Je ne t’ai point profanée, et mes mains sont pures, tu le sais bien. J’ai tant désiré te connaître et m’unir à toi ! Ne veux-tu pas me parler ? Ne suis-je pas ta fille ? (À Albertus et à Carl qui veulent lui ôter la lyre.) Laissez-moi, hommes ! je n’ai rien de commun avec vous. Je ne suis plus de votre monde. (À la lyre.) Je t’appartiens. Veux-tu enfin de moi ?

hanz, à Albertus.

Ô maître ! laissez-la, respectez son extase. Voyez ! comme elle est belle ainsi, pliée jusqu’à terre sur un de ses genoux ! Voyez ! comme elle appuie avec grace la lyre sur son autre genou, et comme ses bras d’albâtre entourent la lyre avec amour !

albertus.

Jeune enthousiaste, vous ne savez pas à quel péril elle s’abandonne ! Craignez pour sa raison, pour sa vie, qui déjà ont été compromises par le son de cette lyre !

hanz.

Voyez, maître ! ceci tient du prodige : les rubans de sa coiffure se brisent et tombent à ses pieds ; sa belle chevelure semble s’animer comme si un souffle magique la dégageait de ses liens brillans, pour la séparer sur son front et la répandre en flots d’or sur ses épaules de neige. Oui, voilà ses cheveux qui se roulent en anneaux libres et puissans comme ceux d’un jeune enfant qui court au vent du matin. Ils rayonnent, ils flamboient, ils ruissellent sur son beau corps comme une cascade embrasée des feux du soleil. Hélène ! que vous êtes belle ainsi ! Mais vous ne m’entendez pas !

albertus.

Hanz, mon fils ! ne la regardez pas trop.
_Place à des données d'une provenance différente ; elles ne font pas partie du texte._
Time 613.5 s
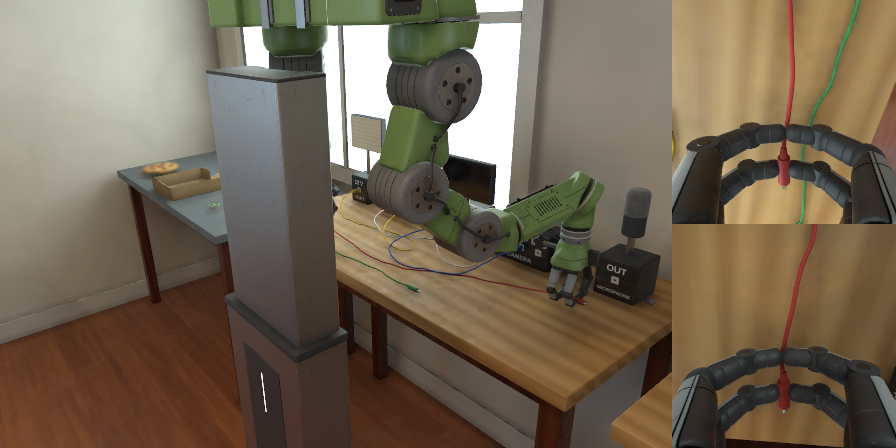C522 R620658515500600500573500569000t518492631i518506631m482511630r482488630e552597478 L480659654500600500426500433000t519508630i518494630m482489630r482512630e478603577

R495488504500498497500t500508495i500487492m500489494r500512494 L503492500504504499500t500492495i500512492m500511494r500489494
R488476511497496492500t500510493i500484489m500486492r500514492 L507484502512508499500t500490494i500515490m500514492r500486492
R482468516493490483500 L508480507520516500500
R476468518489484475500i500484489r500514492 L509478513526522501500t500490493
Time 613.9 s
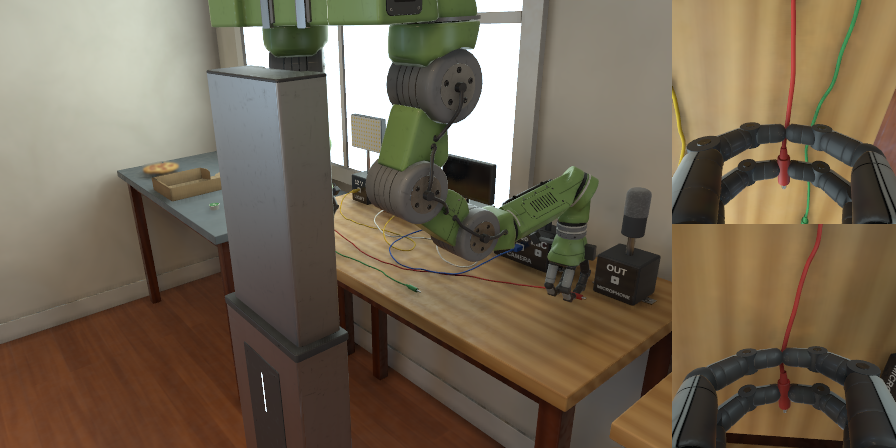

Il y a dans la vie humaine des mystères que nous n’avons pas encore abordés, et que je ne soupçonnais pas, il y a un instant, (À part.) Oh ! moi aussi, je me sens troublé, je voudrais ne pas voir cette sibylle !

hélène, soutenant la lyre d’une main et levant l’autre vers le ciel.

Voici ! le mystère s’accomplit. La vie est courte, mais elle est pleine ! L’homme n’a qu’un jour, mais ce jour est l’aurore de l’éternité !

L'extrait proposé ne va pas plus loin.